= Lorenz Dittmann =

German art historian

Lorenz Dittmann (27 March 1928, in Munich – 11 March 2018) was a German art historian.

Dittmann studied history of art at the Ludwig-Maximilians-Universität München. In 1955, he completed a Ph.D. dissertation on Grünewald’s color, supervised by Ernst Strauss. In 1958, he moved to the Kunsthistorisches Institut of the RWTH Aachen University, where he wrote a Habilitationsschrift on "Style, Symbol, and Structure" in 1965.

In 1977, he was appointed professor of art history at the Saarland University, Saarbrücken, where he remained until his retirement in 1996.

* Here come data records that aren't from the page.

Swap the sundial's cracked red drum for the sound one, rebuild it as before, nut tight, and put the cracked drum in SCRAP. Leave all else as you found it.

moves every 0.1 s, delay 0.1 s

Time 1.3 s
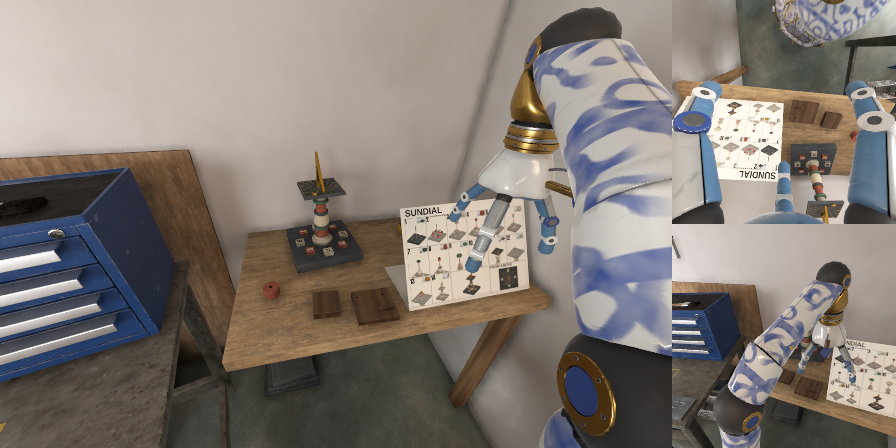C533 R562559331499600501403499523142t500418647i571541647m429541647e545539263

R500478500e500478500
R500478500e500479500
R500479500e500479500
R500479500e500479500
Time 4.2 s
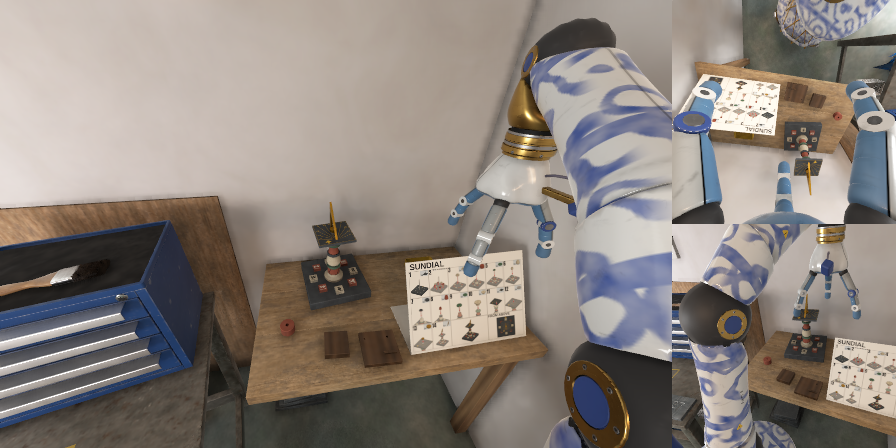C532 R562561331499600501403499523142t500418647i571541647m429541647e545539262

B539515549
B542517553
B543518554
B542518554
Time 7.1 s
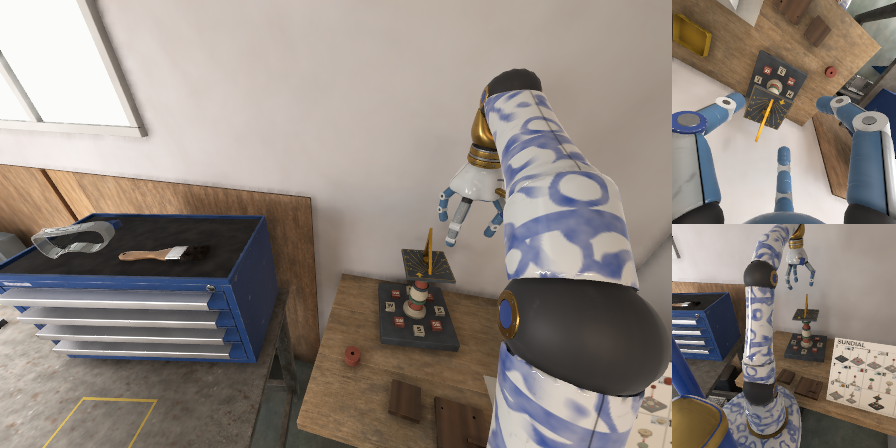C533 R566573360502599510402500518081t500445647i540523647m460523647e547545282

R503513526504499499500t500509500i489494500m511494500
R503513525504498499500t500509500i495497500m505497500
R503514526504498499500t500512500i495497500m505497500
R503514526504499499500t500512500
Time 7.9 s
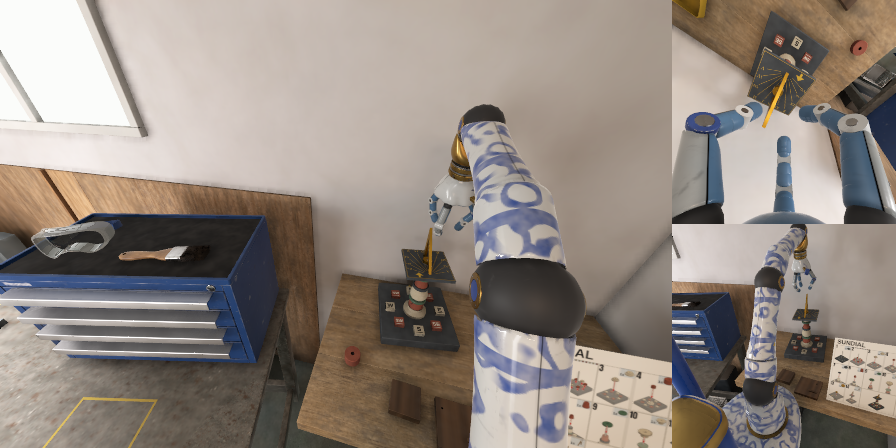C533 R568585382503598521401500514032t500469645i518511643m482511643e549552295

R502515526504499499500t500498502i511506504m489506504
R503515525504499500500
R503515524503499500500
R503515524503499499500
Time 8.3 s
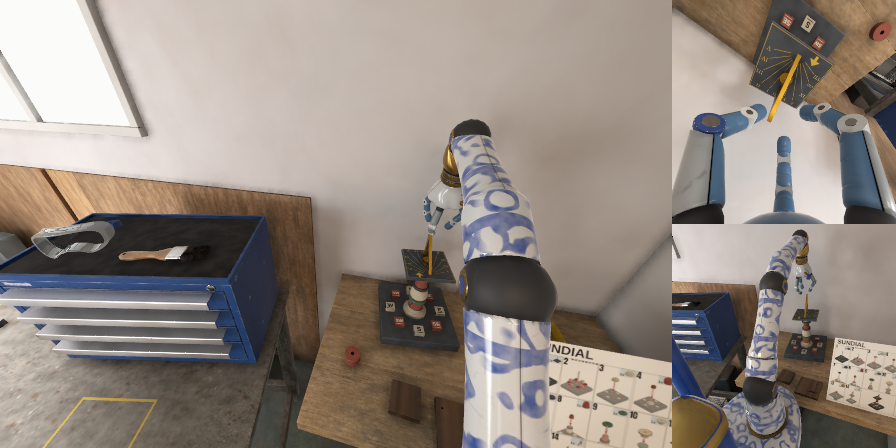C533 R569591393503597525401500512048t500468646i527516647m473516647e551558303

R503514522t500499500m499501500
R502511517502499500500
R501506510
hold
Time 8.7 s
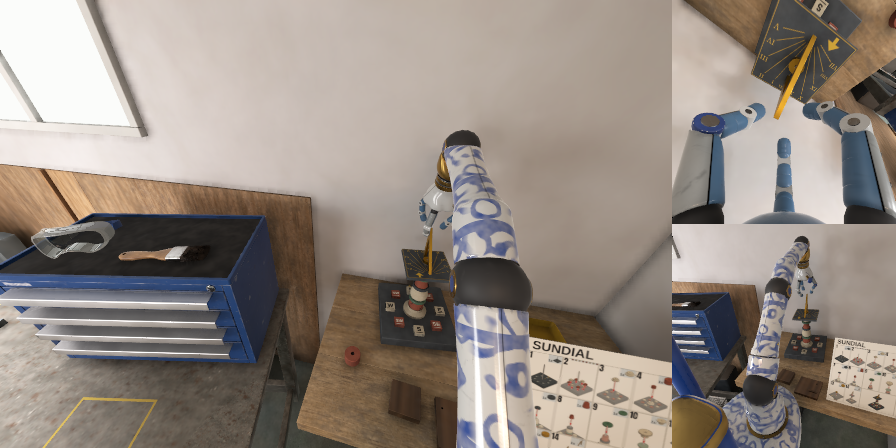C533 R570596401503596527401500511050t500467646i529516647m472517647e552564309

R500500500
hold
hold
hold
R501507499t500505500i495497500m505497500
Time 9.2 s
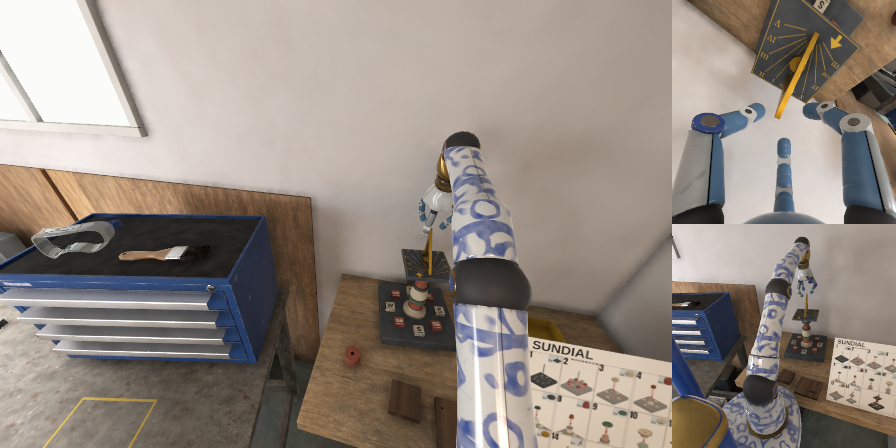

His extensive work includes major exhibition catalogs and monographs, for instance, German Expressionism: The Colors of Desire (1981), Farbgestaltung und Farbtheorie in der abendländischen Malerei (1987), Kategorien und Methoden der deutschen Kunstgeschichte 1900-1930 (1998), Die Wiederkehr der antiken Götter im Bilde: Versuch einer neuen Deutung (2001), Die Kunst Cezannes: Farbe, Rhythmus, Symbolik (2005), Matisse begegnet Bergson: Reflexionen zu Kunst und Philosophie (2008), Farbgestaltung in der europäischen Malerei - ein Handbuch (2010) and Weltbilder moderner Kunst: Werke von Kandinsky, Klee, Beckmann, Mondrian, Kokoschka im Licht phänomenologischer Philosophien (2013).

Dittmann has accompanied the development of the Saarland Museum and is a founding member of the museum's advisory board, taking over various tasks in the Saarland Cultural Heritage Foundation.

According to Christof Trepesch, Lorenz Dittmann was one of the few art historians who are able to draw the bow from the Middle Ages to contemporary art and who can talk about all genres and styles of art in art history with a secure view of essential facts.